Discovering biogeographic and ecological clusters with a graph theoretic spin on factor analysis

13 April 2019

Alroy, John

Factor analysis (FA) has the advantage of highlighting each semi-distinct cluster of samples in a data set with one axis at a time, as opposed to simply arranging samples across axes to represent gradients. However, in the case of presence-absence data it is confounded by absences when gradients are long. No statistical model can cope with this problem because the raw data simply do not present underlying information about the length of such gradients. Here I propose a simple way to tease out this information. It is a simple emendation of FA called stepping down, which involves giving an absence a negative value when the missing species nowhere co-occurs with the species found in the relevant sample.
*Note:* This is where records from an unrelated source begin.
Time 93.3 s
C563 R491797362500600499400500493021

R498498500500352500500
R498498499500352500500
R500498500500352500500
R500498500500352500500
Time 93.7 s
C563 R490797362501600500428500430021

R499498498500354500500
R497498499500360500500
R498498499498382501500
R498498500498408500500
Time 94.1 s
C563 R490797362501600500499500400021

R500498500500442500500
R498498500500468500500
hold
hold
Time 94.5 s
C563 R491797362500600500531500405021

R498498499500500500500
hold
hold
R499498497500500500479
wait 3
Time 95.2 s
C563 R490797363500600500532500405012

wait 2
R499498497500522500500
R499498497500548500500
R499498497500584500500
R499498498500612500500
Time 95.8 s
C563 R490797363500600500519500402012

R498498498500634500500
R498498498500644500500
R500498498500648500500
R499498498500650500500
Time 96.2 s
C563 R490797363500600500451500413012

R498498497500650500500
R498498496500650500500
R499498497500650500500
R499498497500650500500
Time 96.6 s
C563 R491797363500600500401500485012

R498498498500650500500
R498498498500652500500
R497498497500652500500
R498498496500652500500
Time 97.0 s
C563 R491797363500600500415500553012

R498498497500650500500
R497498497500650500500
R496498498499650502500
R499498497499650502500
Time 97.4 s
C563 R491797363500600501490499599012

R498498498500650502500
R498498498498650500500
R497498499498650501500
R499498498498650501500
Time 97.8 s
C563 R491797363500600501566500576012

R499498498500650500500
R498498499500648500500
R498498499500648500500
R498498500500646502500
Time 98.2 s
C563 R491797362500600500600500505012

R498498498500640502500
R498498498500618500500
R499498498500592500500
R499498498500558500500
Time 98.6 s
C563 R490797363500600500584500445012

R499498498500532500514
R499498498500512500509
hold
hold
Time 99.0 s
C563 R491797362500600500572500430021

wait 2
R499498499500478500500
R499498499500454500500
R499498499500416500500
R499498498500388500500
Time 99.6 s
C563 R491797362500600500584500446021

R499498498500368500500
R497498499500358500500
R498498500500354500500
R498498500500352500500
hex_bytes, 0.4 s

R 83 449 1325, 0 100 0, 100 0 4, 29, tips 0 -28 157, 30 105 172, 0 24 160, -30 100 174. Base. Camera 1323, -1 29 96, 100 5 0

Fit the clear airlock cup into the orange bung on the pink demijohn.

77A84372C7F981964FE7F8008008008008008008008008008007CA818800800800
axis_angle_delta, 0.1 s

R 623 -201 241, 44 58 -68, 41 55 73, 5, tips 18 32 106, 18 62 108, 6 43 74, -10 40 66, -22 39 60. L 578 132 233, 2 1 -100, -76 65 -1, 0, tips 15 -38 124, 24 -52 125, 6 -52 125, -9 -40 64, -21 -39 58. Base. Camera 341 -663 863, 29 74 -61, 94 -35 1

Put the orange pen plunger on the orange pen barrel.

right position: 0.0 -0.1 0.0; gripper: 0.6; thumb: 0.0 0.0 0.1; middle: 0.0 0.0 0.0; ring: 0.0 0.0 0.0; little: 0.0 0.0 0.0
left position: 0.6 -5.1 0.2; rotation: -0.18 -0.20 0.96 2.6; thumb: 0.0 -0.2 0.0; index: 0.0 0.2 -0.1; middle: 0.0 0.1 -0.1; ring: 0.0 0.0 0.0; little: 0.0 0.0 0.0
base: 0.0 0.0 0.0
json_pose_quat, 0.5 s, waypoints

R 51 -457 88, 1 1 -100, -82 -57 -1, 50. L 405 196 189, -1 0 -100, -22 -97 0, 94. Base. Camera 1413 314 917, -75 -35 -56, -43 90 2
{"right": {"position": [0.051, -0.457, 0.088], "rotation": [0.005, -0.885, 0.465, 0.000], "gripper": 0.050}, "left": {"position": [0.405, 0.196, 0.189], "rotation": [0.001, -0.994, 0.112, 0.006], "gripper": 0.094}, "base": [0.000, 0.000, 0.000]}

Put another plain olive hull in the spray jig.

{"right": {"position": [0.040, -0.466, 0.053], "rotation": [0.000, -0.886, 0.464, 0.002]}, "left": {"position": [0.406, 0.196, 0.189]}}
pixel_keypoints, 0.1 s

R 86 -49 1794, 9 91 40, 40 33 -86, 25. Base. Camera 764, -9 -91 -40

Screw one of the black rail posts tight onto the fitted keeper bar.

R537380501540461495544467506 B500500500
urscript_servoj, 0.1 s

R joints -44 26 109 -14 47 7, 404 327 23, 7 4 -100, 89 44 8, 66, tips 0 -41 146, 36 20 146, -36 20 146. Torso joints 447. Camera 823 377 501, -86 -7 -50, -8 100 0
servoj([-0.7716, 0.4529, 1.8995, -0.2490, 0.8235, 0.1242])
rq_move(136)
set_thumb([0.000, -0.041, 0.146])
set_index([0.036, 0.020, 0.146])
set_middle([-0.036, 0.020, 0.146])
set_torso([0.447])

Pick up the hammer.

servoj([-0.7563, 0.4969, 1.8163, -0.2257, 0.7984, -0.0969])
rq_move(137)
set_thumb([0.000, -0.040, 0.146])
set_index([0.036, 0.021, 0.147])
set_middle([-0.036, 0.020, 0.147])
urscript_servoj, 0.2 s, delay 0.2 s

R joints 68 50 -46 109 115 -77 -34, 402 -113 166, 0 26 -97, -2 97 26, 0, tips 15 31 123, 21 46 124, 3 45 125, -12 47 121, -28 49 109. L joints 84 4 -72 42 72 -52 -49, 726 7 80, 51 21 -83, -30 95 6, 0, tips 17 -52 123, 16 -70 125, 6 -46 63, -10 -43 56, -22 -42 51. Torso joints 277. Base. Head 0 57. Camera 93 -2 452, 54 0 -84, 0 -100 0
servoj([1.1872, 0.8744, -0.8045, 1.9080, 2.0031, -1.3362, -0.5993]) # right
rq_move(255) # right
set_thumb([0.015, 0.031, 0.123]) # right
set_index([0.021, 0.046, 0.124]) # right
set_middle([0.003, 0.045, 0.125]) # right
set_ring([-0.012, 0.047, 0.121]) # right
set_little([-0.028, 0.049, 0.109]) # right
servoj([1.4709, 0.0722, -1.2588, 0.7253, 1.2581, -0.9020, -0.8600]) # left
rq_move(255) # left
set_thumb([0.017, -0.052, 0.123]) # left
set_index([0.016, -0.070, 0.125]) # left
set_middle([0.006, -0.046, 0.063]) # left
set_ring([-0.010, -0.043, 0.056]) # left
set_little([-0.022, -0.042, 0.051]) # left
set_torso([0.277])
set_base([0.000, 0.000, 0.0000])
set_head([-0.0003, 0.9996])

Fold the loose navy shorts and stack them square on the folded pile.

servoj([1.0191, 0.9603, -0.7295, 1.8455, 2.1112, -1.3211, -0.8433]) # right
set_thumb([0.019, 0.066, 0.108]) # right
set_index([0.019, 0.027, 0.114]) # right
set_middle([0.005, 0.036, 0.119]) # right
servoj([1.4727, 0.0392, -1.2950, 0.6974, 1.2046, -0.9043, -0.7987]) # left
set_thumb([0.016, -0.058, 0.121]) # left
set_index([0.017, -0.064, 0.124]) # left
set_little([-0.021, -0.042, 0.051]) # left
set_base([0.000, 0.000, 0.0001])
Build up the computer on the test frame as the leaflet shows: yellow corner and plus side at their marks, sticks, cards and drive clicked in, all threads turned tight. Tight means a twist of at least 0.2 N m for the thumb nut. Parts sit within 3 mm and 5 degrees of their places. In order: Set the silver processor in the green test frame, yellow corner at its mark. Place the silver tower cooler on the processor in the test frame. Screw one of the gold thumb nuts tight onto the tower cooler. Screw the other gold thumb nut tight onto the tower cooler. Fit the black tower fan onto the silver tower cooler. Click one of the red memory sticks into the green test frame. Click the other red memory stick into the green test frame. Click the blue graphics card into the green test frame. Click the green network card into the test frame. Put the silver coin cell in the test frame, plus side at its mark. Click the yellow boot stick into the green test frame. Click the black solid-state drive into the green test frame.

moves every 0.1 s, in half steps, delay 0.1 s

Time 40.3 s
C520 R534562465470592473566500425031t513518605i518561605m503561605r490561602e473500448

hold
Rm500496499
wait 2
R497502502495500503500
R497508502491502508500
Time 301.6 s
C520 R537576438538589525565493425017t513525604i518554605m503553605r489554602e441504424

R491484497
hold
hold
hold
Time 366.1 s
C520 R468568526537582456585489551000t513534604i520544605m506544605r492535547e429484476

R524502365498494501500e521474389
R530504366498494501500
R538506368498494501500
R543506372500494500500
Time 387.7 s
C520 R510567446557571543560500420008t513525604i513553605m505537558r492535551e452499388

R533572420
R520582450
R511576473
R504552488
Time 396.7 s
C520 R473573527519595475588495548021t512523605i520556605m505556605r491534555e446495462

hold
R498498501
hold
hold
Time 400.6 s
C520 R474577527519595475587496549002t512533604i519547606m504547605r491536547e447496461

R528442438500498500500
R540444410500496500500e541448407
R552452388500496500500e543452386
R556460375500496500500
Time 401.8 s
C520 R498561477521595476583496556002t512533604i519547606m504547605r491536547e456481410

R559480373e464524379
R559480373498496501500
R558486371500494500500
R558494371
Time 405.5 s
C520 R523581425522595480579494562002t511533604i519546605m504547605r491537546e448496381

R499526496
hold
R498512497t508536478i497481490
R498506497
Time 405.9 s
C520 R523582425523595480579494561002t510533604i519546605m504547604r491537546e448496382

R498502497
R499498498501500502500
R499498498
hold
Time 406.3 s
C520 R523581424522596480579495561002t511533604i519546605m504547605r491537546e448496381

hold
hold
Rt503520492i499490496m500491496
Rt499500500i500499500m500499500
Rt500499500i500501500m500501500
Specifically, a binary co-occurrence graph is created, and the magnitude of negative values is made a function of how far the graph must be traversed in order to link the missing species with each species that is present. Simulations show that standard FA yields inferior results to FA based on stepped-down matrices in terms of mapping clusters into axes one-by-one. Standard FA is also uninformative when applied to a global bat inventory data set. Step-down FA (SDFA) easily flags the main biogeographic groupings. Methods like correspondence analysis, non-metric multidimensional scaling, and Bayesian latent variable modelling are not commensurate with SDFA because they do not seek to find a one-to-one mapping of axes and clusters. Stepping down seems promising as a means of illustrating clusters of samples, especially when there are subtle or complex discontinuities in gradients.